March 5 (UPI) — Researchers are moving closer to providing better treatment for a common lung cancer, a new study says, thanks to an artificial intelligence model that can identify the disease as well as humans.
The new model uses a deep neural network to list different types of lung adenocarcinoma on histopathology slides, according to a study published Monday in Scientific Reports.

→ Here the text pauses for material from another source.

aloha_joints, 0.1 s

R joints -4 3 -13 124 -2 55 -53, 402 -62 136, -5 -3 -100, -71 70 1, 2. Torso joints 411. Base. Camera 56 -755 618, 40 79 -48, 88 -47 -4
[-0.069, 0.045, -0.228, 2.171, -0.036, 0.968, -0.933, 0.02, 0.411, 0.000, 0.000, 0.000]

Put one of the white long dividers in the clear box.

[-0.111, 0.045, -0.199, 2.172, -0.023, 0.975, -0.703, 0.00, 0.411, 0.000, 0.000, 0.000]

This method, the researchers say, is comparable to three practicing pathologists.
“Our study demonstrates that machine learning can achieve high performance on a challenging image classification task and has the potential to be an asset to lung cancer management,” Saeed Hassanpour, a researcher at Dartmouth University and study author, said in a news release. “Clinical implementation of our system would be able to assist pathologists for accurate classification of lung cancer subtypes, which is critical for prognosis and treatment.”
Roughly 40 percent of all lung cancers are lung adenocarcinoma, according to LUNGevity, a lung cancer research organization.

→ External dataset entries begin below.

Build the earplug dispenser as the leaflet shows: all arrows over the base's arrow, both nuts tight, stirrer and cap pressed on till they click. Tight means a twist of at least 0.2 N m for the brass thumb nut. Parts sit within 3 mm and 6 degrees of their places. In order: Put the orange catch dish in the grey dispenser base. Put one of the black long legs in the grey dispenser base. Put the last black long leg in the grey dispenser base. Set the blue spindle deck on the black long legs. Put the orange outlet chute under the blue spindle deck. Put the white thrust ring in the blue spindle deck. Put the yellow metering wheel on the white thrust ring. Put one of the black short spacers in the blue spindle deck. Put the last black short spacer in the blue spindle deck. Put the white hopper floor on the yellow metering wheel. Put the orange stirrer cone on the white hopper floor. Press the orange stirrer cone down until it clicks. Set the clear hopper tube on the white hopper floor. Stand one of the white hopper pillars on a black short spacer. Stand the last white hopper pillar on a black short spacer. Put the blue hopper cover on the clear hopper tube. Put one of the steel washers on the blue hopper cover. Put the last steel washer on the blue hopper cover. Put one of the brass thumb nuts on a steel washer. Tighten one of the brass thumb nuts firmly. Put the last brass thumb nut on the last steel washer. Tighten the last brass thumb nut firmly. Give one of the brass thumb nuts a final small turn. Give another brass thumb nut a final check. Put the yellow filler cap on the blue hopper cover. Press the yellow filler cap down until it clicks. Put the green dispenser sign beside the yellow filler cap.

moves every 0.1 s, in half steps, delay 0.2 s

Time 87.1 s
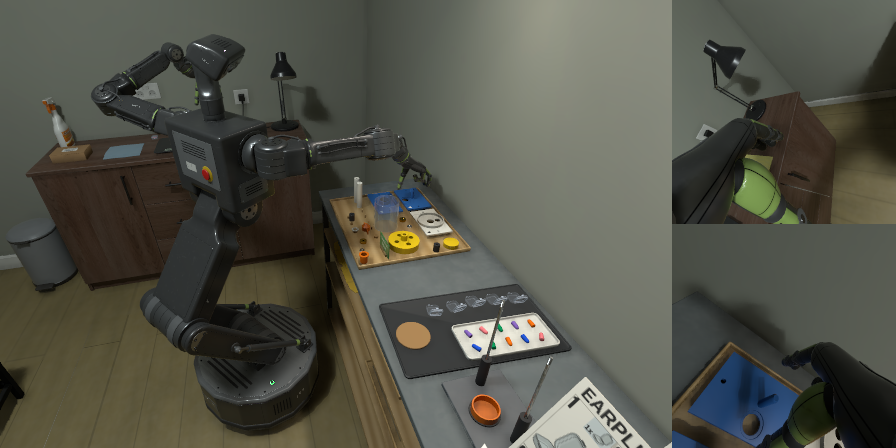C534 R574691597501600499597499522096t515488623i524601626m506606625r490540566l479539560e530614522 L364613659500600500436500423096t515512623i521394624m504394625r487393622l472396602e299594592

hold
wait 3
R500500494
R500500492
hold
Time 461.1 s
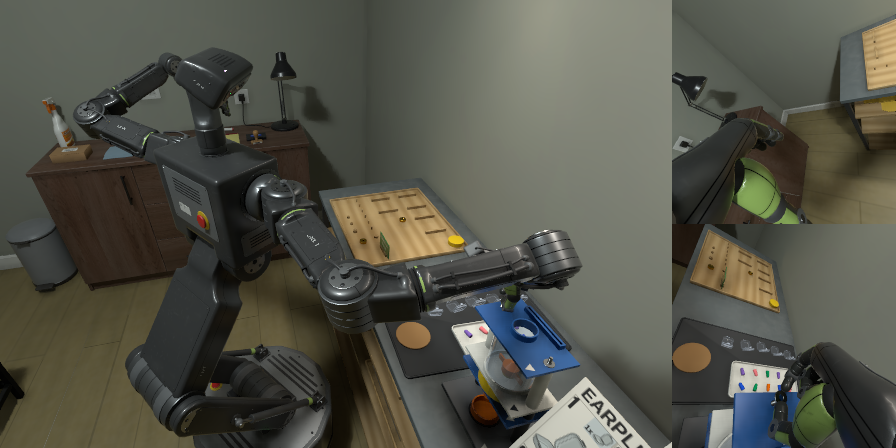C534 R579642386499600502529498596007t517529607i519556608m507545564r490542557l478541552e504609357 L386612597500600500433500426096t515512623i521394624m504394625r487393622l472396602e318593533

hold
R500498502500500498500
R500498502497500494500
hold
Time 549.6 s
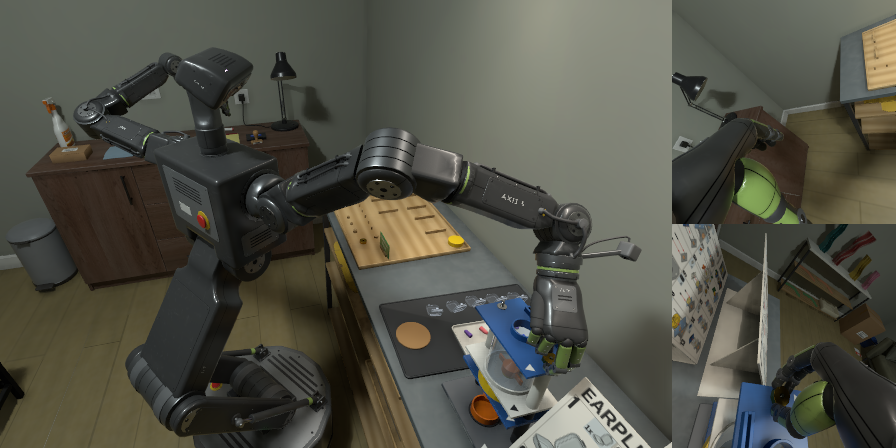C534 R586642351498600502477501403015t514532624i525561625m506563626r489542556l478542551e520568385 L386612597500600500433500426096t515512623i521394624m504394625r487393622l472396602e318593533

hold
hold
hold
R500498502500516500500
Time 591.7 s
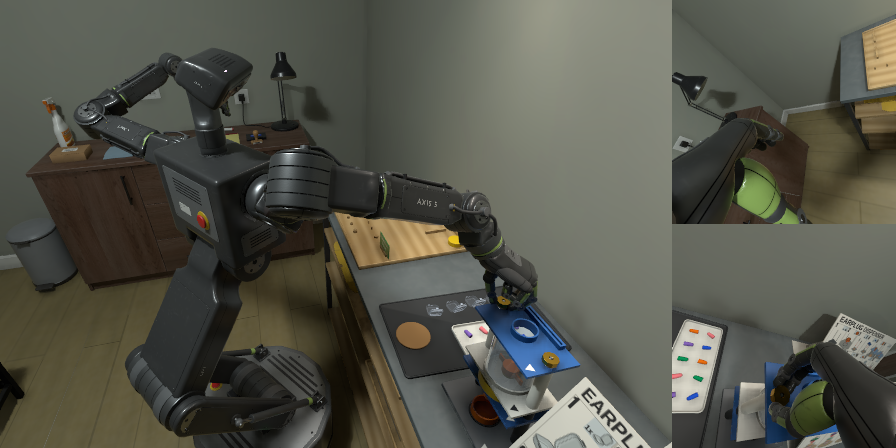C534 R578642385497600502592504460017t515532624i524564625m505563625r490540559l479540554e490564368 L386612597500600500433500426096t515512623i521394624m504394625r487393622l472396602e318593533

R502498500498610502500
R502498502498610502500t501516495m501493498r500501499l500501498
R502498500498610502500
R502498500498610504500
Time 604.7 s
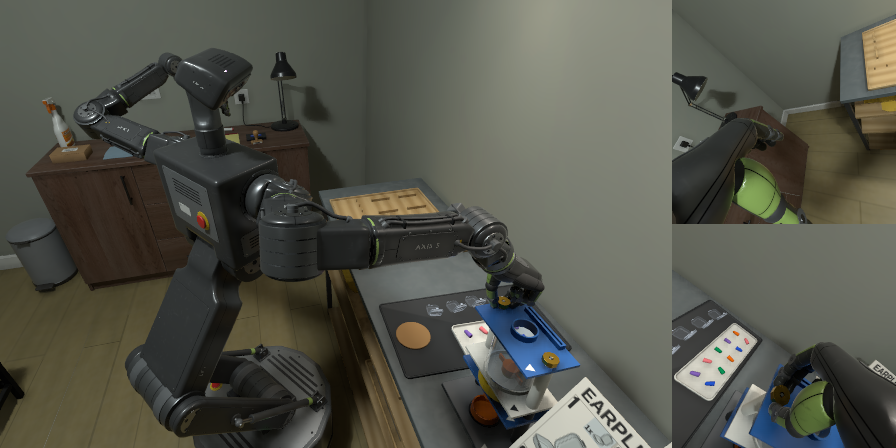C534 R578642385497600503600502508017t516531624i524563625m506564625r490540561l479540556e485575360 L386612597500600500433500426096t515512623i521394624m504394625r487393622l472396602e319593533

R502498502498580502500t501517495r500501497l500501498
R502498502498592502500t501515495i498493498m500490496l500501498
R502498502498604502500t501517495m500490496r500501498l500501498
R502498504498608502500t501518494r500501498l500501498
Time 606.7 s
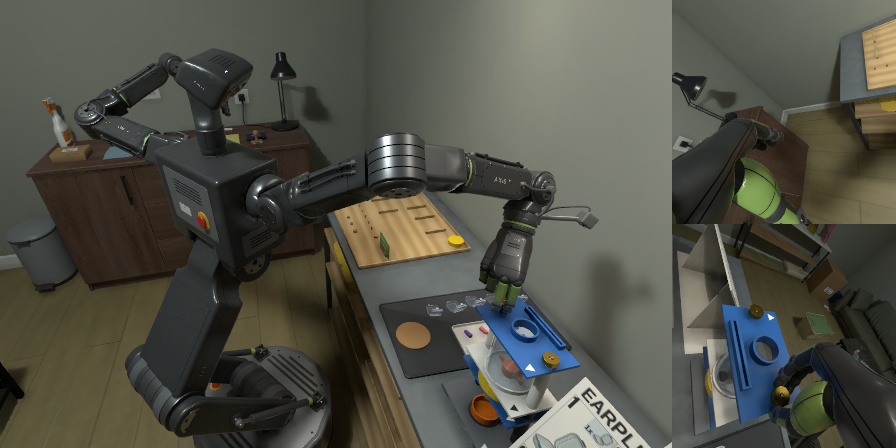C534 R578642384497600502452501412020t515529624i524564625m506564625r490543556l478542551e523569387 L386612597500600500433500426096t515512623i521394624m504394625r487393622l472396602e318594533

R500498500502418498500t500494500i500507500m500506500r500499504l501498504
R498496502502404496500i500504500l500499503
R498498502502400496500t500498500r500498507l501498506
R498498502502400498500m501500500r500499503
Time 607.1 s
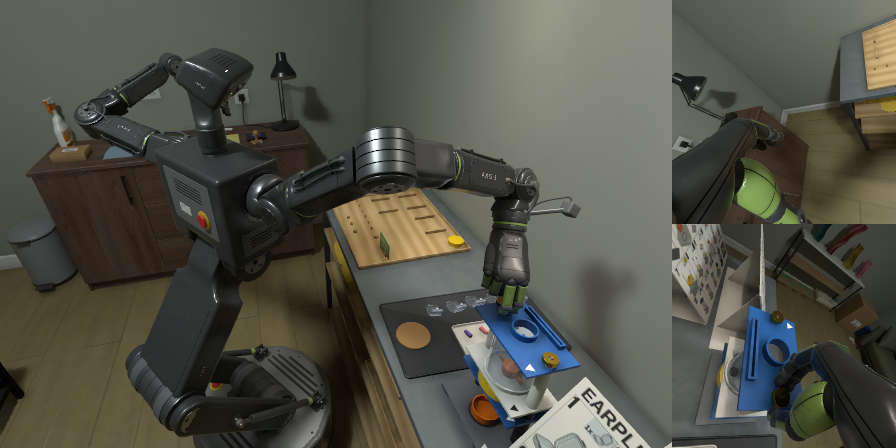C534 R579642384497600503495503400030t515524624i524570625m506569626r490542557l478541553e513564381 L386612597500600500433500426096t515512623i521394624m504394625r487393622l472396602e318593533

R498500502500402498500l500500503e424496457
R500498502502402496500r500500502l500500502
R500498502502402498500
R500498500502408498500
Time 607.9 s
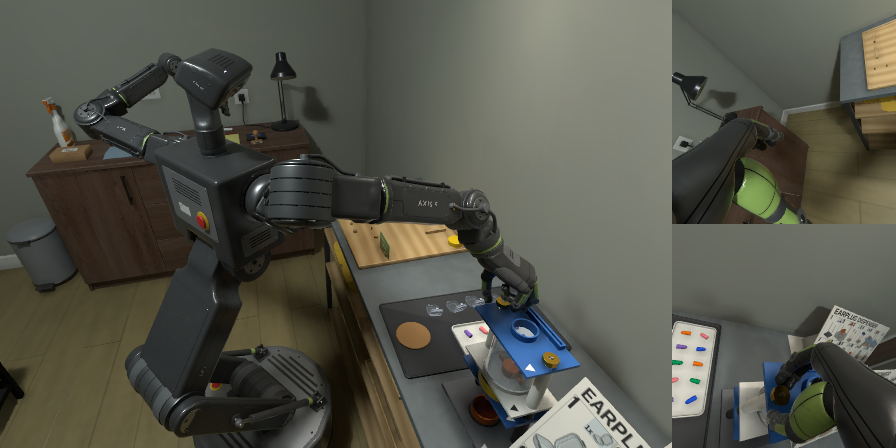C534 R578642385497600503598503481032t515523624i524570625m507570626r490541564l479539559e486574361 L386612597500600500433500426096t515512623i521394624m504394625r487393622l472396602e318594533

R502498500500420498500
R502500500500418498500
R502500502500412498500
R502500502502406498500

The condition usually develops along small air passages, like the trachea or bronchioles, across the lung’s outer edges.
For current lung adenocarcinoma examinations, doctors look at lobectomy slides to figure the tumor patterns and subtypes. While this type of examination is still important, the researchers say, it’s prone to subjectivity and error.

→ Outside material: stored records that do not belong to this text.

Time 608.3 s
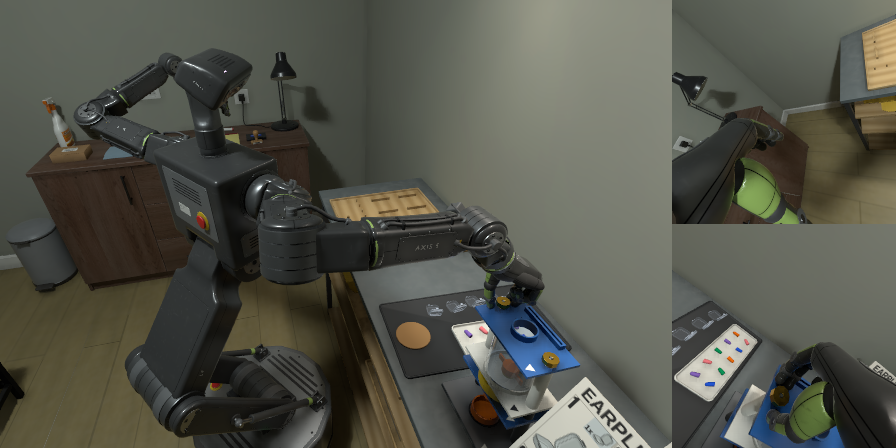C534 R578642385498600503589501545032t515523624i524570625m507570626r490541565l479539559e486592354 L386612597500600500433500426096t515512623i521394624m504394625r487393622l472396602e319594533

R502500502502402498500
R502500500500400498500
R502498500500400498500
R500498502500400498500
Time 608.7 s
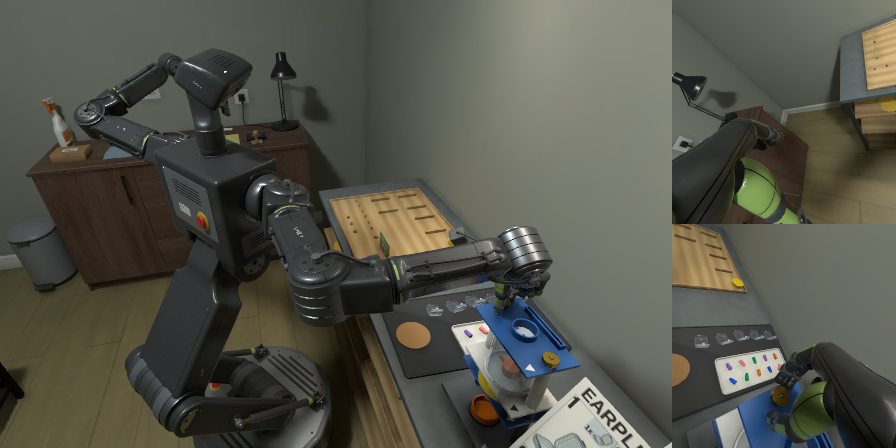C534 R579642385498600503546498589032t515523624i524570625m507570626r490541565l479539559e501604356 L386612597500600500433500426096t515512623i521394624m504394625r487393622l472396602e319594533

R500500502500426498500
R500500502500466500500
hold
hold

This is an important development in the fight against lung cancer, the deadliest form of cancer in the United States, researchers say.
And since the method can be used to analyze other histopathology images, the researchers have made their code open source so that others can use it in new research.
“If validated through clinical trials, our neural network model can potentially be implemented in clinical practice to assist pathologists,” Hassanpour said. “Our machine learning method is also fast and can process a slide in less than one minute, so it could help triage patients before examination by physicians and potentially greatly assist pathologists in the visual examination of slides.”